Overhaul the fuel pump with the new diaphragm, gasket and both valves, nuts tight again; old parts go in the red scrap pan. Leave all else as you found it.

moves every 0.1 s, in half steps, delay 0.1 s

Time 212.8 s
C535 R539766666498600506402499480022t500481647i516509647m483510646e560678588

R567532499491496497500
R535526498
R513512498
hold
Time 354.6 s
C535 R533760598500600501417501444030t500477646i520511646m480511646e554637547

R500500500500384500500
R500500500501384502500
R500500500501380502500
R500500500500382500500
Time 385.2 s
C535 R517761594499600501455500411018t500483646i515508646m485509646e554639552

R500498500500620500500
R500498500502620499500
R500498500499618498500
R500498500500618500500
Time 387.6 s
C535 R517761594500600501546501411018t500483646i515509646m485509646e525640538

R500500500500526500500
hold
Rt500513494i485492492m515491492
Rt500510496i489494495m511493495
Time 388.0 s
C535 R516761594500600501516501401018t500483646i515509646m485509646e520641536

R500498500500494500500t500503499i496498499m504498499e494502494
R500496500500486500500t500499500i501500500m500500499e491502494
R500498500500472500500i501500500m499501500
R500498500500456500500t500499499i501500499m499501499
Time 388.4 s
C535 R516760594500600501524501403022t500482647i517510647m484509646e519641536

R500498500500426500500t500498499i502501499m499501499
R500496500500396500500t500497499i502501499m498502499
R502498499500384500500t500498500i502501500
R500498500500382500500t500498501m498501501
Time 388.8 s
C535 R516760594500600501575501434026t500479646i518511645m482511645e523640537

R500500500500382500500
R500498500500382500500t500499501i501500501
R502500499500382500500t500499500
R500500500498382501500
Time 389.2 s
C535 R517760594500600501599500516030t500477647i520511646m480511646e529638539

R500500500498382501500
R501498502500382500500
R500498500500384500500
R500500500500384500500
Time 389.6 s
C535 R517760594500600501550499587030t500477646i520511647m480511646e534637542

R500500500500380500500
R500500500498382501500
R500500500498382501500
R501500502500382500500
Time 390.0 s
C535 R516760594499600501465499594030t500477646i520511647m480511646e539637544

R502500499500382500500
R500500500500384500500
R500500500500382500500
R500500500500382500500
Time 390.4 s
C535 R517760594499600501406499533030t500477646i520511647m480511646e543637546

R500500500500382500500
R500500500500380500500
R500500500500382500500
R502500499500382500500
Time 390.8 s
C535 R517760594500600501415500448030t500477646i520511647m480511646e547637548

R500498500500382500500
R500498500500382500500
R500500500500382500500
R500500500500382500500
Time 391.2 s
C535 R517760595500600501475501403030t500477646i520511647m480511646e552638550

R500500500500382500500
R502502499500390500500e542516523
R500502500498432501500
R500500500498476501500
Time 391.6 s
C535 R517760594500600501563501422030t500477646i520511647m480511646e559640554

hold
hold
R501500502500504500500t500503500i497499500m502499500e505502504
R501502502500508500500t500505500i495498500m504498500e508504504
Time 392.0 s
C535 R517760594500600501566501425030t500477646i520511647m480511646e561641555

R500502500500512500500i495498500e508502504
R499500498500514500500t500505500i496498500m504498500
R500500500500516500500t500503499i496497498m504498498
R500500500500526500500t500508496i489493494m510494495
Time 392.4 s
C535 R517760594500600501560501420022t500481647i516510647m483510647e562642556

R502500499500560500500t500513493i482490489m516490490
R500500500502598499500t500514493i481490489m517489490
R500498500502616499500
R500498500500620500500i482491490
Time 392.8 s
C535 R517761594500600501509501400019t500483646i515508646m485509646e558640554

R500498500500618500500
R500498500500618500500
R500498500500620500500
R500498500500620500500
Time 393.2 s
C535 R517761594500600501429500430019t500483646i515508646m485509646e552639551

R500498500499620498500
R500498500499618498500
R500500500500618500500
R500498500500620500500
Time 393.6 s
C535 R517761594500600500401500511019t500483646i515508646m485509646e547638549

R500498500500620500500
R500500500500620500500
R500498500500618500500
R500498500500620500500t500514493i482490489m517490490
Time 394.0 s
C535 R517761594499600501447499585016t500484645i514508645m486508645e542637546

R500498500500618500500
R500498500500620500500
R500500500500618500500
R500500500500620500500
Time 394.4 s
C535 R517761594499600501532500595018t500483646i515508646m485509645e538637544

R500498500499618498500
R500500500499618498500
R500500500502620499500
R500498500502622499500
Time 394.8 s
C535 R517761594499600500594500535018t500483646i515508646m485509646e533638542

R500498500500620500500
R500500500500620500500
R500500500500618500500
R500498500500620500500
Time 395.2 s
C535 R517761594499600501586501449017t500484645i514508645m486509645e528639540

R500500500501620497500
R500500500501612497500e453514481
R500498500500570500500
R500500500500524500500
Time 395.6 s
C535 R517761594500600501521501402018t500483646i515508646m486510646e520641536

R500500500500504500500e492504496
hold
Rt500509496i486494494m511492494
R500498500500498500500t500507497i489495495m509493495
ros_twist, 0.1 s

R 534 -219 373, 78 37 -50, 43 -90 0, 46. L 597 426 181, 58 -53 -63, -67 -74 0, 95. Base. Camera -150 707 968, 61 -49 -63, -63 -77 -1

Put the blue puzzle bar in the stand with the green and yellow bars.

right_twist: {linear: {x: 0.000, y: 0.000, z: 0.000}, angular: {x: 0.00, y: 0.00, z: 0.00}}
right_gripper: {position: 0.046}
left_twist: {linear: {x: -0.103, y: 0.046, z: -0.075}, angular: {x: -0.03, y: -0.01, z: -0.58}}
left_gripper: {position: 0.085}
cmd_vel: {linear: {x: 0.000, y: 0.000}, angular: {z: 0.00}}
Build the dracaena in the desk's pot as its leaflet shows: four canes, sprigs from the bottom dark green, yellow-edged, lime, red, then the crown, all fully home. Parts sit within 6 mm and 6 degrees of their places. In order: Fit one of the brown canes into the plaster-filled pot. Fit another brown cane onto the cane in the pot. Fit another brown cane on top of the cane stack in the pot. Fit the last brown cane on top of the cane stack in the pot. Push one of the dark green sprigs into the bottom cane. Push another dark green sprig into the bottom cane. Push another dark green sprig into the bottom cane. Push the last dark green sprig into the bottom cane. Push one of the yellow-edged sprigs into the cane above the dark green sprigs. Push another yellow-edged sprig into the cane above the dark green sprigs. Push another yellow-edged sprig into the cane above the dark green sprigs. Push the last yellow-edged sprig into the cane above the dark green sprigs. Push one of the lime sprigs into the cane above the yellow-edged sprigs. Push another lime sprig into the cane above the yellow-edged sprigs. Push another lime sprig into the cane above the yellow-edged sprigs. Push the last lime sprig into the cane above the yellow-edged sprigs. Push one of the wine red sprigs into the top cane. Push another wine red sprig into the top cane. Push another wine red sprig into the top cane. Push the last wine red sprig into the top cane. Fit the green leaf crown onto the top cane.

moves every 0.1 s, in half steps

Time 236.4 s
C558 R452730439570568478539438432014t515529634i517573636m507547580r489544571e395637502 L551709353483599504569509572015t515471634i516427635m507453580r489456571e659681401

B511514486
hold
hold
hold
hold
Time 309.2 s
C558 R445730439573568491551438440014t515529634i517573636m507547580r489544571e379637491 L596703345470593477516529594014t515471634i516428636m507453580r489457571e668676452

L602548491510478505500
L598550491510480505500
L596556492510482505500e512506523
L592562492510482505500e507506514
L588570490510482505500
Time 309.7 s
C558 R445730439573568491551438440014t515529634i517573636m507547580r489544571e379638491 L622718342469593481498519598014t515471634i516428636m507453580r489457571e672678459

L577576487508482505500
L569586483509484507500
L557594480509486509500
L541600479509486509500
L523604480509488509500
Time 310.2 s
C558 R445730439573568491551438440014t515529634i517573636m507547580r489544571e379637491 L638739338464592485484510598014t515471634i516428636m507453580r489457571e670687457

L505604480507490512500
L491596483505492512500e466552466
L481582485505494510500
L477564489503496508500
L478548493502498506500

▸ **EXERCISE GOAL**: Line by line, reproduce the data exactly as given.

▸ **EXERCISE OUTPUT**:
Overhaul the fuel pump with the new diaphragm, gasket and both valves, nuts tight again; old parts go in the red scrap pan. Leave all else as you found it.

moves every 0.1 s, in half steps, delay 0.1 s

Time 212.8 s
C535 R539766666498600506402499480022t500481647i516509647m483510646e560678588

R567532499491496497500
R535526498
R513512498
hold
Time 354.6 s
C535 R533760598500600501417501444030t500477646i520511646m480511646e554637547

R500500500500384500500
R500500500501384502500
R500500500501380502500
R500500500500382500500
Time 385.2 s
C535 R517761594499600501455500411018t500483646i515508646m485509646e554639552

R500498500500620500500
R500498500502620499500
R500498500499618498500
R500498500500618500500
Time 387.6 s
C535 R517761594500600501546501411018t500483646i515509646m485509646e525640538

R500500500500526500500
hold
Rt500513494i485492492m515491492
Rt500510496i489494495m511493495
Time 388.0 s
C535 R516761594500600501516501401018t500483646i515509646m485509646e520641536

R500498500500494500500t500503499i496498499m504498499e494502494
R500496500500486500500t500499500i501500500m500500499e491502494
R500498500500472500500i501500500m499501500
R500498500500456500500t500499499i501500499m499501499
Time 388.4 s
C535 R516760594500600501524501403022t500482647i517510647m484509646e519641536

R500498500500426500500t500498499i502501499m499501499
R500496500500396500500t500497499i502501499m498502499
R502498499500384500500t500498500i502501500
R500498500500382500500t500498501m498501501
Time 388.8 s
C535 R516760594500600501575501434026t500479646i518511645m482511645e523640537

R500500500500382500500
R500498500500382500500t500499501i501500501
R502500499500382500500t500499500
R500500500498382501500
Time 389.2 s
C535 R517760594500600501599500516030t500477647i520511646m480511646e529638539

R500500500498382501500
R501498502500382500500
R500498500500384500500
R500500500500384500500
Time 389.6 s
C535 R517760594500600501550499587030t500477646i520511647m480511646e534637542

R500500500500380500500
R500500500498382501500
R500500500498382501500
R501500502500382500500
Time 390.0 s
C535 R516760594499600501465499594030t500477646i520511647m480511646e539637544

R502500499500382500500
R500500500500384500500
R500500500500382500500
R500500500500382500500
Time 390.4 s
C535 R517760594499600501406499533030t500477646i520511647m480511646e543637546

R500500500500382500500
R500500500500380500500
R500500500500382500500
R502500499500382500500
Time 390.8 s
C535 R517760594500600501415500448030t500477646i520511647m480511646e547637548

R500498500500382500500
R500498500500382500500
R500500500500382500500
R500500500500382500500
Time 391.2 s
C535 R517760595500600501475501403030t500477646i520511647m480511646e552638550

R500500500500382500500
R502502499500390500500e542516523
R500502500498432501500
R500500500498476501500
Time 391.6 s
C535 R517760594500600501563501422030t500477646i520511647m480511646e559640554

hold
hold
R501500502500504500500t500503500i497499500m502499500e505502504
R501502502500508500500t500505500i495498500m504498500e508504504
Time 392.0 s
C535 R517760594500600501566501425030t500477646i520511647m480511646e561641555

R500502500500512500500i495498500e508502504
R499500498500514500500t500505500i496498500m504498500
R500500500500516500500t500503499i496497498m504498498
R500500500500526500500t500508496i489493494m510494495
Time 392.4 s
C535 R517760594500600501560501420022t500481647i516510647m483510647e562642556

R502500499500560500500t500513493i482490489m516490490
R500500500502598499500t500514493i481490489m517489490
R500498500502616499500
R500498500500620500500i482491490
Time 392.8 s
C535 R517761594500600501509501400019t500483646i515508646m485509646e558640554

R500498500500618500500
R500498500500618500500
R500498500500620500500
R500498500500620500500
Time 393.2 s
C535 R517761594500600501429500430019t500483646i515508646m485509646e552639551

R500498500499620498500
R500498500499618498500
R500500500500618500500
R500498500500620500500
Time 393.6 s
C535 R517761594500600500401500511019t500483646i515508646m485509646e547638549

R500498500500620500500
R500500500500620500500
R500498500500618500500
R500498500500620500500t500514493i482490489m517490490
Time 394.0 s
C535 R517761594499600501447499585016t500484645i514508645m486508645e542637546

R500498500500618500500
R500498500500620500500
R500500500500618500500
R500500500500620500500
Time 394.4 s
C535 R517761594499600501532500595018t500483646i515508646m485509645e538637544

R500498500499618498500
R500500500499618498500
R500500500502620499500
R500498500502622499500
Time 394.8 s
C535 R517761594499600500594500535018t500483646i515508646m485509646e533638542

R500498500500620500500
R500500500500620500500
R500500500500618500500
R500498500500620500500
Time 395.2 s
C535 R517761594499600501586501449017t500484645i514508645m486509645e528639540

R500500500501620497500
R500500500501612497500e453514481
R500498500500570500500
R500500500500524500500
Time 395.6 s
C535 R517761594500600501521501402018t500483646i515508646m486510646e520641536

R500500500500504500500e492504496
hold
Rt500509496i486494494m511492494
R500498500500498500500t500507497i489495495m509493495
ros_twist, 0.1 s

R 534 -219 373, 78 37 -50, 43 -90 0, 46. L 597 426 181, 58 -53 -63, -67 -74 0, 95. Base. Camera -150 707 968, 61 -49 -63, -63 -77 -1

Put the blue puzzle bar in the stand with the green and yellow bars.

right_twist: {linear: {x: 0.000, y: 0.000, z: 0.000}, angular: {x: 0.00, y: 0.00, z: 0.00}}
right_gripper: {position: 0.046}
left_twist: {linear: {x: -0.103, y: 0.046, z: -0.075}, angular: {x: -0.03, y: -0.01, z: -0.58}}
left_gripper: {position: 0.085}
cmd_vel: {linear: {x: 0.000, y: 0.000}, angular: {z: 0.00}}
Build the dracaena in the desk's pot as its leaflet shows: four canes, sprigs from the bottom dark green, yellow-edged, lime, red, then the crown, all fully home. Parts sit within 6 mm and 6 degrees of their places. In order: Fit one of the brown canes into the plaster-filled pot. Fit another brown cane onto the cane in the pot. Fit another brown cane on top of the cane stack in the pot. Fit the last brown cane on top of the cane stack in the pot. Push one of the dark green sprigs into the bottom cane. Push another dark green sprig into the bottom cane. Push another dark green sprig into the bottom cane. Push the last dark green sprig into the bottom cane. Push one of the yellow-edged sprigs into the cane above the dark green sprigs. Push another yellow-edged sprig into the cane above the dark green sprigs. Push another yellow-edged sprig into the cane above the dark green sprigs. Push the last yellow-edged sprig into the cane above the dark green sprigs. Push one of the lime sprigs into the cane above the yellow-edged sprigs. Push another lime sprig into the cane above the yellow-edged sprigs. Push another lime sprig into the cane above the yellow-edged sprigs. Push the last lime sprig into the cane above the yellow-edged sprigs. Push one of the wine red sprigs into the top cane. Push another wine red sprig into the top cane. Push another wine red sprig into the top cane. Push the last wine red sprig into the top cane. Fit the green leaf crown onto the top cane.

moves every 0.1 s, in half steps

Time 236.4 s
C558 R452730439570568478539438432014t515529634i517573636m507547580r489544571e395637502 L551709353483599504569509572015t515471634i516427635m507453580r489456571e659681401

B511514486
hold
hold
hold
hold
Time 309.2 s
C558 R445730439573568491551438440014t515529634i517573636m507547580r489544571e379637491 L596703345470593477516529594014t515471634i516428636m507453580r489457571e668676452

L602548491510478505500
L598550491510480505500
L596556492510482505500e512506523
L592562492510482505500e507506514
L588570490510482505500
Time 309.7 s
C558 R445730439573568491551438440014t515529634i517573636m507547580r489544571e379638491 L622718342469593481498519598014t515471634i516428636m507453580r489457571e672678459

L577576487508482505500
L569586483509484507500
L557594480509486509500
L541600479509486509500
L523604480509488509500
Time 310.2 s
C558 R445730439573568491551438440014t515529634i517573636m507547580r489544571e379637491 L638739338464592485484510598014t515471634i516428636m507453580r489457571e670687457

L505604480507490512500
L491596483505492512500e466552466
L481582485505494510500
L477564489503496508500
L478548493502498506500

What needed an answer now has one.